À ceux las qui écrivent pour être sauvés (Paulhan), immortels au foyer de l’instant (Saint -John Perse), qui tambourinent avec leurs doigts sur la vitre de l’existence (Germain Nouveau), dans un monde tout de mesure que les vagues du temps lèchent sans mouiller (Sureau).  Ils se reconnaitront.

Seuls là qui dévalent la pente du néant (Ducasse), dans l’autre sens que Sisyphe. Abrutis par l’absurdité de leur vie (Camus), ils cherchent leur voix au milieu des décombres (Heidegger, oups). Ils cherchent des preuves de leur existence (Badal - Leguil), pour en déduire le suicide logique (le Kirillov de Dostoïevski). Mais ils se ravisent, pris de vertige. Savoir qu’on a plus rien à espérer n’empêche pas de continuer à attendre (Proust).

Qui sont ces gens vraiment ? Sont – ils des gens vraiment ? Ils n’opposent aucune résistance aux cours des évènements. La flèche du temps les transperce de toute part, mais ils ne mouftent pas. Ils ne sont pas morts pour autant. Mais leur expression du vivant est bien minable. Ces vivants là rêvent et respirent, mais ce sont les seules choses qu’ils font de plus que les morts. Ils sont juste posés là, sur la bande passante de leur existence.

Comment font – ils pour ne rien espérer ? Ils semblent avoir compris quelque chose d’insupportable. Comme un soleil impossible à regarder en face. Une lumière aveuglante qui les rend sourds à toute tentative de donner un sens à leur vie. Plus rien ne doit les détourner de leur non-quête. Tout ce qui redonne le sourire est une défaite de l’esprit. Jamais la volonté ne doit l’emporter sur l’errance. L’espoir est une sale manie du présent.

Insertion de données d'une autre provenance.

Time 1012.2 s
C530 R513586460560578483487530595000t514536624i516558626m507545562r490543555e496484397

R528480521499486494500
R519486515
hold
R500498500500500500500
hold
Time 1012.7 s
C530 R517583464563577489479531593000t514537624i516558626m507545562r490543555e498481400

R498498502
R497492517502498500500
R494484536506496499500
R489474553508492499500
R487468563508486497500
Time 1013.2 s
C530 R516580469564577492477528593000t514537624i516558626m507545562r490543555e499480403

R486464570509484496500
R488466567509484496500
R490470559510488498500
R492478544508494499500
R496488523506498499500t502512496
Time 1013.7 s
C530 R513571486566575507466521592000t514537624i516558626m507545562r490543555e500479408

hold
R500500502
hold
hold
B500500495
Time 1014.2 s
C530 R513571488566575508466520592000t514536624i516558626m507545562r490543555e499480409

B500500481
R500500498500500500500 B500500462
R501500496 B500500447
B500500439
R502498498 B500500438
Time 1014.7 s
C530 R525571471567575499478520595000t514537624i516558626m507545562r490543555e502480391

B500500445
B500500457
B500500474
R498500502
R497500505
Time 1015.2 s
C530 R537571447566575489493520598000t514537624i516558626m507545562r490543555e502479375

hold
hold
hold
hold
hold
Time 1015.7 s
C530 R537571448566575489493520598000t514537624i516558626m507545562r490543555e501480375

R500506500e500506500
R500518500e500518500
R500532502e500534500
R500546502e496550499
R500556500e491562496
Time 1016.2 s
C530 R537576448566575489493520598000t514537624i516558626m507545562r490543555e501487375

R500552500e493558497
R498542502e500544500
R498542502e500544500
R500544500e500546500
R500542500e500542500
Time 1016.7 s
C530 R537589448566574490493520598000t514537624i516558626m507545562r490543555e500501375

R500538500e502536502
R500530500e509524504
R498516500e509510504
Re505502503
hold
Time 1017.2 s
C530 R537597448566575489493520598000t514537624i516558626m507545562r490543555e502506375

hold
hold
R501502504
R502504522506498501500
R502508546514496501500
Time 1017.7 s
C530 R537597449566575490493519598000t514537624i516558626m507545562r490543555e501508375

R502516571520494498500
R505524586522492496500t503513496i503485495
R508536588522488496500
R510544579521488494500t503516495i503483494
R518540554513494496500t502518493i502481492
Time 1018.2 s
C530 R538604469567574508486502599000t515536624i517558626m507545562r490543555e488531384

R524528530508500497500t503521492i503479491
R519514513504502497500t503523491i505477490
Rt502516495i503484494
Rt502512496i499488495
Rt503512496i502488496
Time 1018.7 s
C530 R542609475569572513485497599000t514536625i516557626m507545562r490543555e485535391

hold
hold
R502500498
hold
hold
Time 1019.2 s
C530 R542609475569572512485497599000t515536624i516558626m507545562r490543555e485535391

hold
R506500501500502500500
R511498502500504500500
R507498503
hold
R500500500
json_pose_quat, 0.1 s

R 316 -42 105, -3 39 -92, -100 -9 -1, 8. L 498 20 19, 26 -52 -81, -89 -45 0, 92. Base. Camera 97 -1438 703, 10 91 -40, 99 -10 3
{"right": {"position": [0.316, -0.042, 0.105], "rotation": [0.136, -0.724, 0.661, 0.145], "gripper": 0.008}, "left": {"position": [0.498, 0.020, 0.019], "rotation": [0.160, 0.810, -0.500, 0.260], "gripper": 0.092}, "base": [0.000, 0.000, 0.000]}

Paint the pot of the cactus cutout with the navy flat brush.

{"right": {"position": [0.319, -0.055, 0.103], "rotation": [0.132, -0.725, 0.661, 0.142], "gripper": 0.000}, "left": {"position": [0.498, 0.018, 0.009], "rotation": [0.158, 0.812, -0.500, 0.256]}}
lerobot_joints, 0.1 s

Et surtout éviter le piège de l’imbécile hagard. Celui qui ne se fait pas assez de soucis pour sortir du stade mollusque (Jankélévitch).

 Je viens je ne sais d’où

Je suis je ne sais qui

Je meurs je ne sais quand

Je vais je ne sais où

Je m’étonne d’être aussi joyeux

Martinus von Biberach

Être heureux, ce n'est pas bon signe, c'est que le malheur a manqué le coche, il arrivera par le suivant (Aymé). Être angoissé, voilà qui est plus raisonnable. C’est la façon d’un homme saint d’esprit d’être dément, c’est-à-dire d’avoir peur sans cause (encore Jankélévitch).

Suis – je des vôtres ? Je ne vous ai jamais vus. Mais c’est comme si je vous connaissais depuis toujours.